= Beth Levin (musician) =

American classical pianist (born 1950)

Beth Levin (born December 17, 1950) is an American classical pianist in the Romantic tradition of her teachers Marian Filar, Rudolf Serkin, Leonard Shure, and Dorothy Taubman at the Taubman Institute. Levin is devoted to the highly expressive and demanding repertoire of Beethoven, Schumann, Chopin, Brahms, Rachmaninoff, and Ravel, as well as to the work of leading modernists such as Anders Eliasson, David Del Tredici, Alexander Goretzky, Louis Karchin, and Scott Wheeler.

==Early influences==
Born in Philadelphia, Pennsylvania, Levin's fascination with music developed from the age of 3, when she first began piano lessons. Levin says: "Some of my earliest memories are of playing as my father sang. We were fortunate to have a brilliant pianist living just around the corner: Cecille Sharlip, who had emigrated from Europe to study at the Curtis Institute of Music. Sharlip guided me until I was 12, at which time she suggested I audition for the great Chopin interpreter Marian Filar, who was then teaching at the Settlement Music School (Philadelphia). I absorbed a sense of musical tradition that has never left me."
Working with Filar, himself a former student of Walter Gieseking, led to Levin winning at the age of 12 an audition to perform with the Philadelphia Orchestra. Four years later, she again appeared with that orchestra.

==Musical education==
At the age of 17, Levin successfully auditioned for Serkin, then a professor of piano and director of the Curtis Institute. Levin said: “Mr. Serkin was an inspiration the moment he walked into a room, a single word evoking the eloquence of a poem.” Other teachers at Curtis included chamber musicians Arnold Steinhardt and David Soyer, first violinist and cellist, respectively, of the Guarneri Quartet.
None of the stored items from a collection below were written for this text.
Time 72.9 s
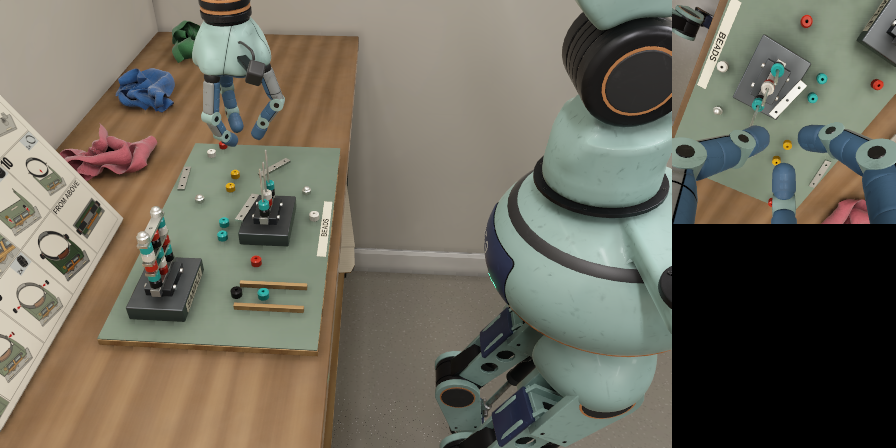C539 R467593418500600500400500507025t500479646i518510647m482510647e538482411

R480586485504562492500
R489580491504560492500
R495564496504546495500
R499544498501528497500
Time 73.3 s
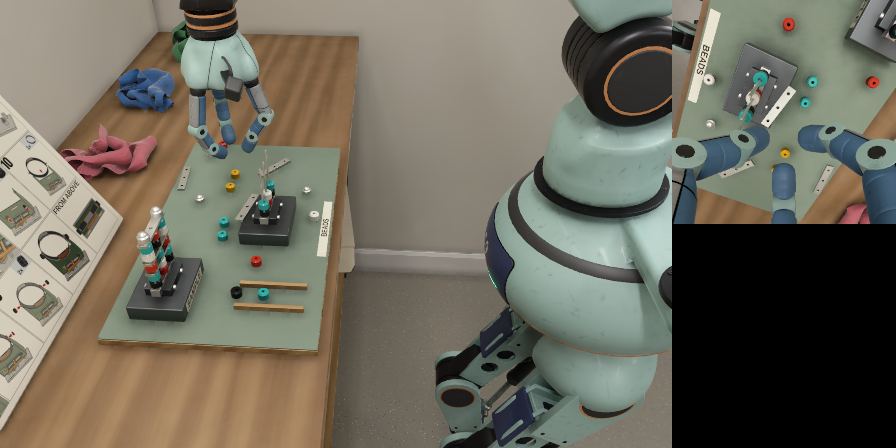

Levin completed her academic work as a Boston University student of Leonard Shure, who was in turn a student and teaching assistant of the great Beethoven interpreter Artur Schnabel. "I recall Shure asking me at the audition why I made music. 'Because I love it,' I said simply. He suggested we start lessons that very day."

==Performing career==
As a freshly minted performer, Levin undertook years of travel, both within the United States and abroad. Branching out into as many performing roles as possible, she appeared as a soloist, chamber music participant, and concerto soloist. As an artist in the “Music From Marlboro” program (an offshoot of the Marlboro Music School and Festival and the Curtis Institute), Levin worked with pianist Paul Badura-Skoda, violinist Sandor Vegh, founder of the renowned Vegh Quartet, and bassist Julius Levine,. She appeared in other chamber music venues, accompanying Raphael Hillyer of the Juilliard Quartet and flutist Paula Robison.
Still in her early 20s, Levin appeared as piano concerto performer with the Boston Symphony Orchestra led by Arthur Fiedler, the Seattle Symphony led by American musician and conductor Milton Katims, and the Boston Philharmonic led by Benjamin Zander.
European travel led Levin to Spain, Iceland, Serbia, and Turkey. In Iceland, where she continues to appear yearly as soloist, she founded and played for 10 years with Trio Borealis as well as with members of the Iceland Symphony Orchestra. She traveled throughout Spain as a member of the trio. She gave master classes in Serbia and Turkey under the aegis of the U.S. State Department.

==New York==
Establishing herself in New York, Levin studied with pre-eminent piano mentor Dorothy Taubman. Levin gave recitals at Lincoln Center for the Performing Arts, Steinway Hall, and the Metropolitan Museum of Art. She worked with members of the New York Philharmonic and recorded with other Marlboro musicians for Columbia Masterworks Records. Concerts throughout the U.S. featured work with such chamber ensembles as the Audubon Quartet and the Vermeer Quartet. Levin is one of five musicians who comprise Vista Lirica, a chamber group devoted to the cause of environmentalism and the music of the Romantics.
As part of her continued commitment to contemporary composers, Levin collaborated with Del Tredici to perform his “Ballad in Yellow.” Levin has appeared in broadcast interviews and performances on radio stations WNYC, WNYE, and WQXR in New York, WFMT in Chicago, and WGBH in Boston. She conducted American master classes at such institutions as New York University and The College of William & Mary.

==Recent recordings==
Among Levin's recordings are A Single Breath: Beethoven's Last Three Piano Sonatas (Navona Records, 2013), Beethoven's Diabelli Variations (Centaur Records, 2011) and Bach's Goldberg Variations (Centaur Records, 2008). "Revelatory", commented Richard Brody in The New Yorker on Levin's approach to the Beethoven sonatas, adding that the pianist had "conveyed the sense of being in the vicariously conjured presence of Beethoven himself."

Jeremy Eichler, in a review in The New York Times on June 10, 2005, described Levin's pianism thus: "Ms. Levin [keeps] the ear engaged with boldly inflected readings and an impressive ability to convey emotion without exhibition."